O plano foi apresentado pelo governo no Centro Ciência Viva do Alviela, em Alcanena, numa cerimónia em que marcou presença o ministro do Ambiente, José Pedro Matos Fernandes, e a secretária de Estado do Ordenamento do Território, Célia Ramos.

Na sua intervenção, o ministro “realçou a importância de uma gestão próxima nas áreas protegidas que não são de reserva integral, feita em parceria com atores locais e associações ambientalistas”, segundo uma nota de imprensa da Câmara de Alcanena.
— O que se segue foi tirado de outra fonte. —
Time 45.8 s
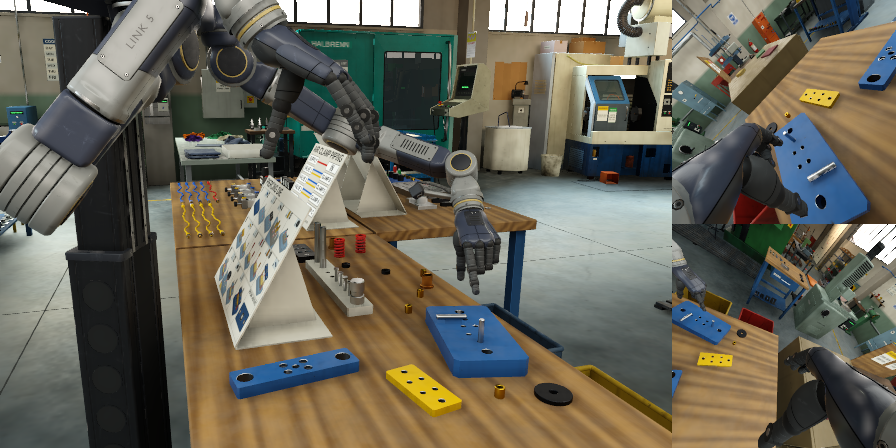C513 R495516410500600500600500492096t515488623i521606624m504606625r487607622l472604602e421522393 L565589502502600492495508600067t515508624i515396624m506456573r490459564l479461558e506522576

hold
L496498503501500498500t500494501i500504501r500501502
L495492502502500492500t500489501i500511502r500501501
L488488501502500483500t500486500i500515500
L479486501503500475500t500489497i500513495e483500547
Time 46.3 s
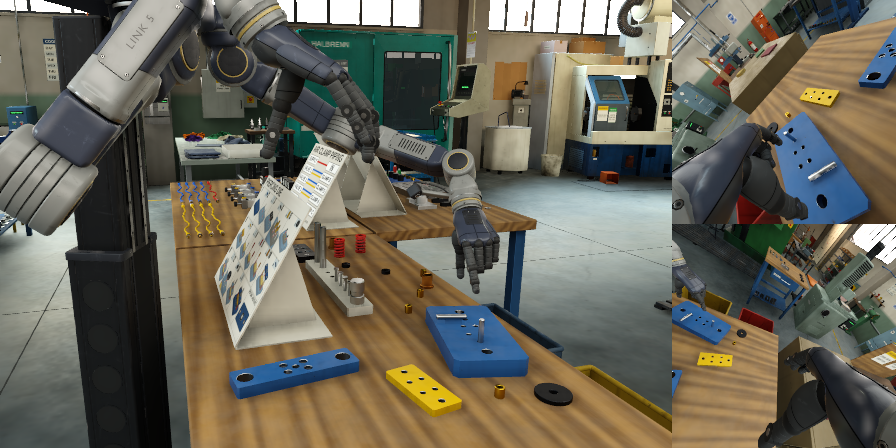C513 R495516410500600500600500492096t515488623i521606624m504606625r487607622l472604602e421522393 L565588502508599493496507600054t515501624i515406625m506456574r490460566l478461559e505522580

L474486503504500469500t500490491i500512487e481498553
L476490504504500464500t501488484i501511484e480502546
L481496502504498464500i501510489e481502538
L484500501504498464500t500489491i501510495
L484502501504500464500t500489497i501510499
José Pedro Matos Fernandes afirmou que nestes territórios, que se distinguem pelos seus valores naturais, a "conservação" tem que se "conjugar" com o verbo "valorizar", pois "não é razoável" que as áreas protegidas tenham perdido, na última década, 20% da população, o dobro da perda registada no interior do país.

O auditório do Centro de Ciência Viva foi depois palco de um debate sobre a estratégia, com a participação de Ângela Morgado, coordenadora da Coligação C6, Paulo Magalhães, presidente da Comissão Instaladora da Casa Comum da Humanidade, Sofia Silveira, do Conselho Diretivo do Instituto da Conservação da Natureza e das Florestas, e Pedro Norton de Matos, mentor e organizador da Greenfest, com moderação de José Vítor Malheiros.